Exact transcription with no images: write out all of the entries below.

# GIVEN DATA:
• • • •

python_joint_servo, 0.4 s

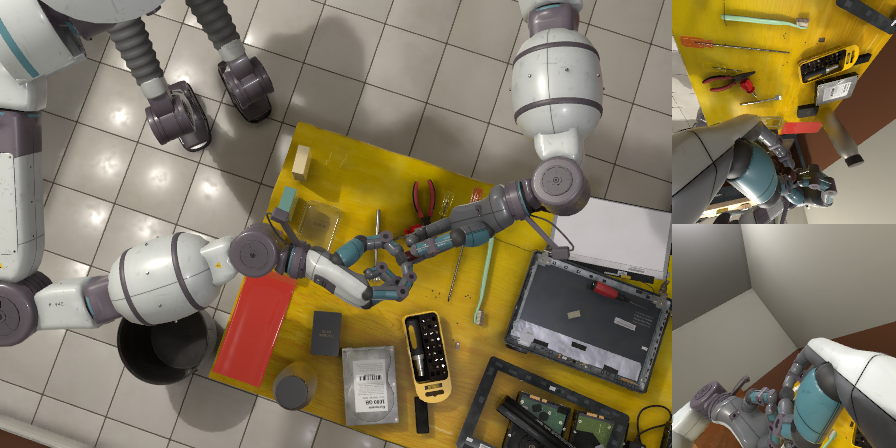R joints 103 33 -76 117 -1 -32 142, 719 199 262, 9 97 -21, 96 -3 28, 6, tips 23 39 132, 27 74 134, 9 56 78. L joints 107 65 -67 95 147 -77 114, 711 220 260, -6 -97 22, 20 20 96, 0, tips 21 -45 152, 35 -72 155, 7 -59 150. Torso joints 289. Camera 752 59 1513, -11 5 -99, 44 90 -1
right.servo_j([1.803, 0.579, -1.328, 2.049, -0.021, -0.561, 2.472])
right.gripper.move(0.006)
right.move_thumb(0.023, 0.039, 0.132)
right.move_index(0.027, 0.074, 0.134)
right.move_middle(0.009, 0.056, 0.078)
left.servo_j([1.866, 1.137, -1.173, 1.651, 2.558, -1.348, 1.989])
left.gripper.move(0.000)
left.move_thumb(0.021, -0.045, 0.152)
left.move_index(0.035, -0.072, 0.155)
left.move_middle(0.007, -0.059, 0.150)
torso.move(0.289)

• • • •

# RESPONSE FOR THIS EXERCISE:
python_joint_servo, 0.4 s

R joints 103 33 -76 117 -1 -32 142, 719 199 262, 9 97 -21, 96 -3 28, 6, tips 23 39 132, 27 74 134, 9 56 78. L joints 107 65 -67 95 147 -77 114, 711 220 260, -6 -97 22, 20 20 96, 0, tips 21 -45 152, 35 -72 155, 7 -59 150. Torso joints 289. Camera 752 59 1513, -11 5 -99, 44 90 -1
right.servo_j([1.803, 0.579, -1.328, 2.049, -0.021, -0.561, 2.472])
right.gripper.move(0.006)
right.move_thumb(0.023, 0.039, 0.132)
right.move_index(0.027, 0.074, 0.134)
right.move_middle(0.009, 0.056, 0.078)
left.servo_j([1.866, 1.137, -1.173, 1.651, 2.558, -1.348, 1.989])
left.gripper.move(0.000)
left.move_thumb(0.021, -0.045, 0.152)
left.move_index(0.035, -0.072, 0.155)
left.move_middle(0.007, -0.059, 0.150)
torso.move(0.289)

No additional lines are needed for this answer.